GROSSETO – «Per la Flc-Cgil – spiega il segretario Cristoforo Russo – il diploma di scuola secondaria superiore “accorciato” a 4 anni, dai 5 normali, costituisce un impoverimento della didattica e una minaccia alla qualità della formazione delle nuove generazioni. Per questo, considerato che dal 16 gennaio al 6 febbraio decorreranno i termini per iscrivere i figli alle superiori, invitiamo i genitori a valutare bene se fare o meno la scelta di iscriverli ai cosiddetti “percorsi sperimentali abbreviati” a 4 anni. Fra l’altro, merita una riflessione anche il fatto che dei soli cinque Istituti superiori che sperimenteranno questo tipo di offerta didattica in Toscana, due sono in provincia di Grosseto. L’istituto comprensivo Fossombroni, con il Liceo delle scienze applicate, e il Manetti, con un istituto tecnico (ex Geometri).

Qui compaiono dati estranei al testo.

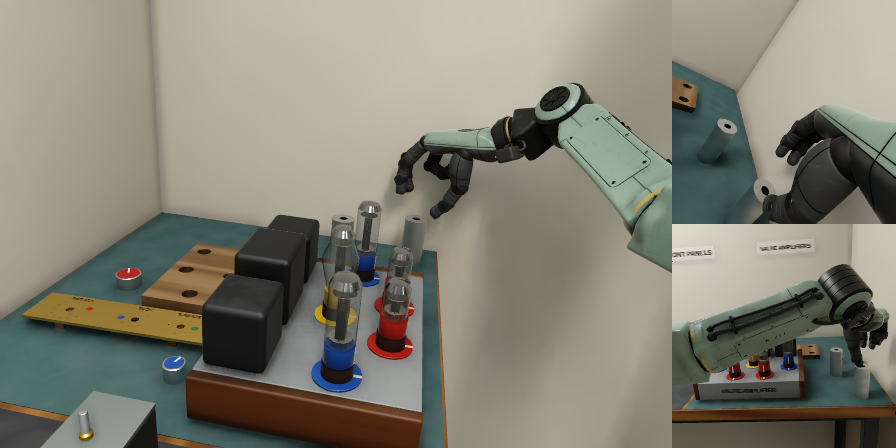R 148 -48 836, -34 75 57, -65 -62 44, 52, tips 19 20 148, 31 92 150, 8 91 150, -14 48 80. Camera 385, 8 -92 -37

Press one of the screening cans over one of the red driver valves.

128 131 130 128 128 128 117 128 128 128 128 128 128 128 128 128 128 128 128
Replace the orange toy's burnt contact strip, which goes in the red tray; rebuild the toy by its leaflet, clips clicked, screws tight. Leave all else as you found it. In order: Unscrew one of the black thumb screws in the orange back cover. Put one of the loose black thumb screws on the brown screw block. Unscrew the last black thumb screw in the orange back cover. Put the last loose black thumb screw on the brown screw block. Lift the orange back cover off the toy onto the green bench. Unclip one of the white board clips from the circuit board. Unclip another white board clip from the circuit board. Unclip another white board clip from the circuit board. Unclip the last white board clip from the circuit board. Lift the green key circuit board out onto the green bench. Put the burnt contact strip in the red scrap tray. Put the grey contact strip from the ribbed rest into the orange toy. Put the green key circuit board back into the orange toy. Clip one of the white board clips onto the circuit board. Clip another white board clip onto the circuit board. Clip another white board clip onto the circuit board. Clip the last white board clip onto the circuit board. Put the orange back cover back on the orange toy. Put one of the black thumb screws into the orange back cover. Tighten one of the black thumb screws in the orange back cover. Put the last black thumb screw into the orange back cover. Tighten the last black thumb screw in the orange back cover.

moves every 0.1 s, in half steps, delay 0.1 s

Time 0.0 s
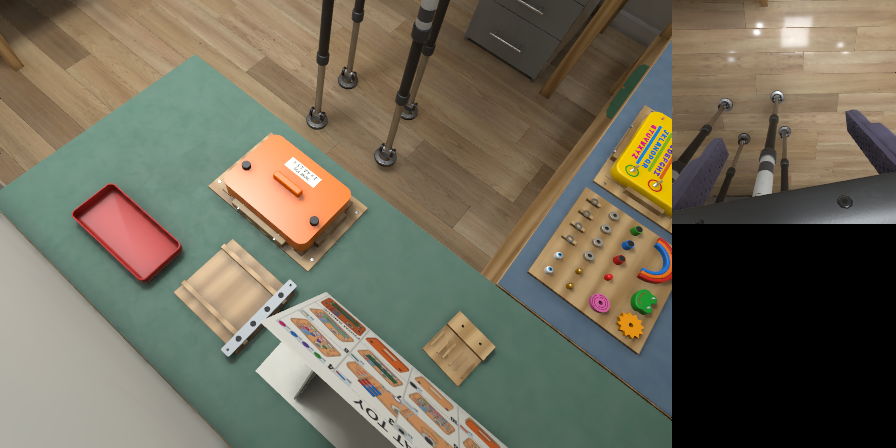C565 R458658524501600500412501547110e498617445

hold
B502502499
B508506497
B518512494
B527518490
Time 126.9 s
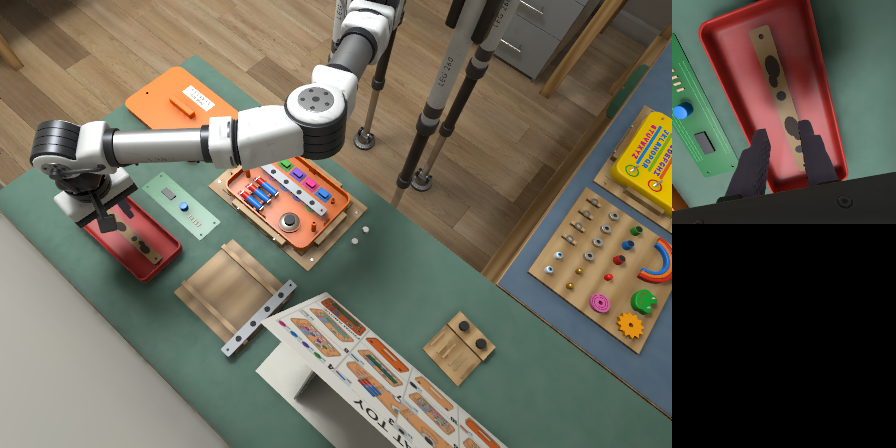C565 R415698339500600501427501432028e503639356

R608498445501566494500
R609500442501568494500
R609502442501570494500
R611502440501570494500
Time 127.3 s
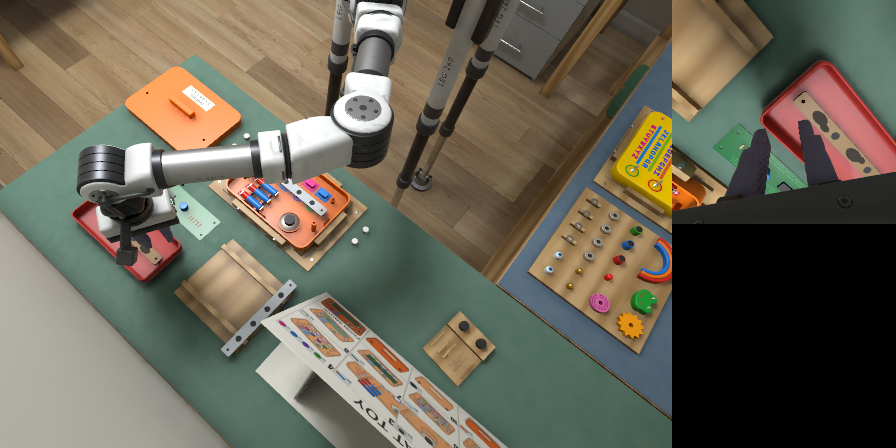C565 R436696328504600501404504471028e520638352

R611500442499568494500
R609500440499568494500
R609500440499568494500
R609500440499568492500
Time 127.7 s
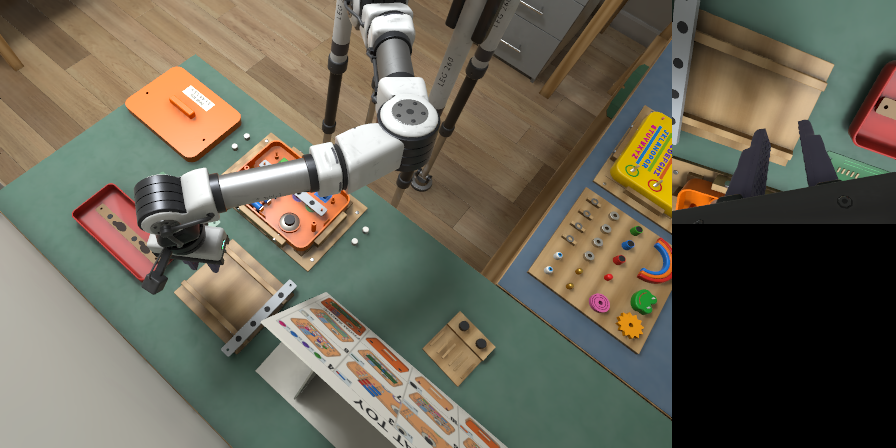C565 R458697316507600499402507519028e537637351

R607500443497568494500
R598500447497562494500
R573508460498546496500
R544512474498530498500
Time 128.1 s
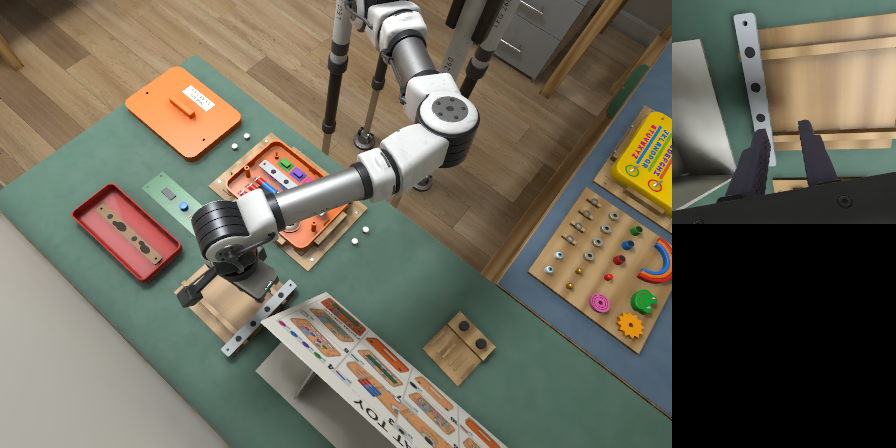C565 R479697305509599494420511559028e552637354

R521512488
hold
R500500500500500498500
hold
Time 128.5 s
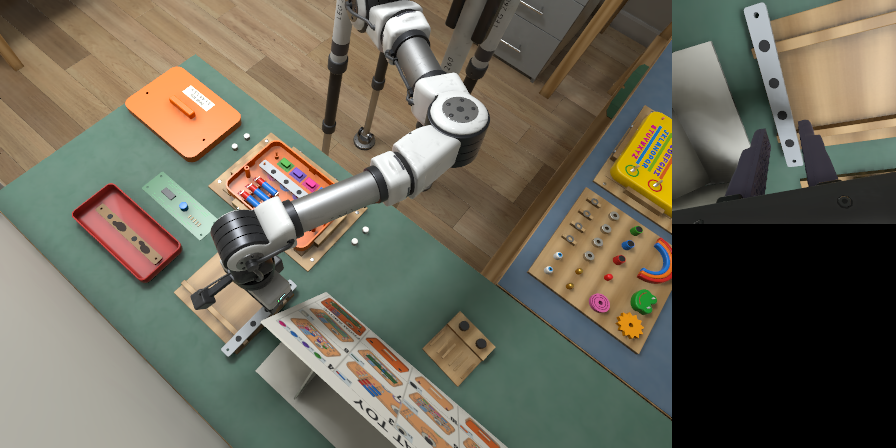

Il passaggio dei corsi di studio da 4 a 5 anni anticiperà la conclusione degli studi, per cui gli studenti termineranno il proprio iter formativo entro i 18 anni d’età invece che a 19. Quello che ancora è tutto da capire, è invece come saranno “sintetizzati” in 4 anni programmi didattici che già oggi non si riesce quasi mai a concludere nei 5 anni canonici. L’impressione netta che abbiamo come sindacato di categoria è che l’introduzione del ciclo di studi breve risponda più alla finalità di attrarre studenti per scuole in crisi che altro. Per questo raccomandiamo ai genitori un’attenta ponderazione della scelta che faranno, convinti come siamo che il ciclo quadriennale impoverisca drasticamente la qualità dell’offerta formativa del sistema scolastico pubblico, danneggi le fasce più deboli della popolazione scolastica e causi una perdita di organici, di fatto configurandosi come mera operazione di cassa.

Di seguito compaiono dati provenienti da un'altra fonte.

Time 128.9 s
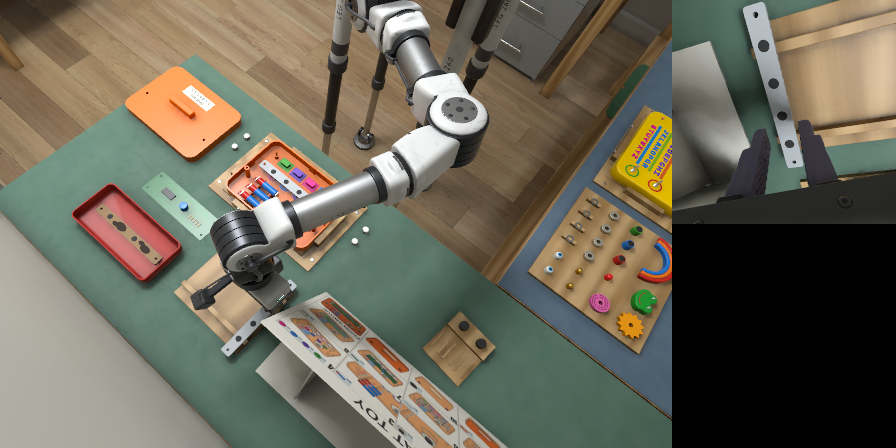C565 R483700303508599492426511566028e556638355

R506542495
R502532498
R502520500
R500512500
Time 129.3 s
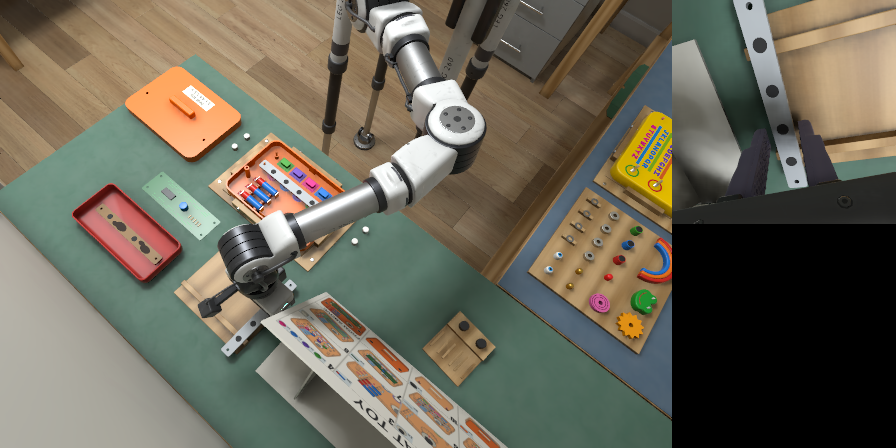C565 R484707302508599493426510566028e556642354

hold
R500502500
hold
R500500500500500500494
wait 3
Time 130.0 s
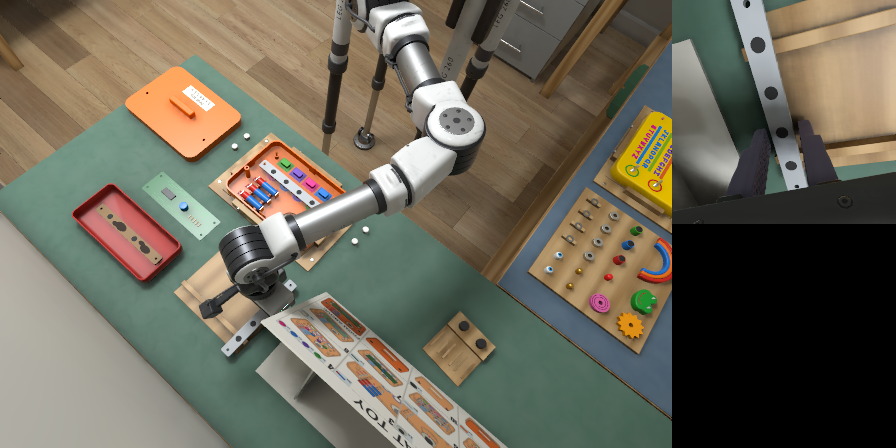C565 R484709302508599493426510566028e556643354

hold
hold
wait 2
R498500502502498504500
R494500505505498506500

Infine – conclude il segretario della Flc-Cgil – vogliamo sconfessare due “mantra” ripetuti ossessivamente per giustificare l’introduzione di queste novità. La riforma non “ci avvicina all’Europa”, affatto. Secondo i dati pubblicati da Eurydice 2017 (Strutture dei sistemi educativi europei), soprattutto nei licei, la gran parte degli studenti dell’Ue termina il proprio ciclo di studi a 19 anni, non a 18: 24 Paesi sui 38 considerati. Fra questi ci sono, ad esempio, Germania, Danimarca, Norvegia e Islanda. Che sono i Paesi europei con i più bassi tassi di disoccupazione.
Inoltre, la riforma non “favorisce l’ingresso nel mercato del lavoro”. Piuttosto meno si studia e più probabilità ci sono di non trovare lavoro, o di trovarlo dequalificato e con basse remunerazioni. A maggior ragione in futuro. Piegare la scuola alle presunte logiche di mercato è un errore che impoverisce la formazione. Il problema non è infatti anticipare l’ingresso nel mondo del lavoro di un anno, ma dare agli studenti competenze e maturità per entrarci all’insegna della qualità.
Come insegnanti abbiamo capito che si prova a fare tutto in meno tempo grazie a salvifiche metodologie didattiche (che poi sono quelle che la stragrande maggioranza dei docenti già usa da un bel pezzo: flipped classroom, il cooperative learning, il debate, il problem posing and solving) e ai cosiddetti “contenuti multimediali”. Ma sappiamo bene che l’apprendimento vero passa prevalentemente attraverso una relazione educativa efficace; che apprendere non è solo inscatolare, mettere crocette, magari online, rubricare. Ma è, piuttosto, metabolizzare in tempi lenti e distesi.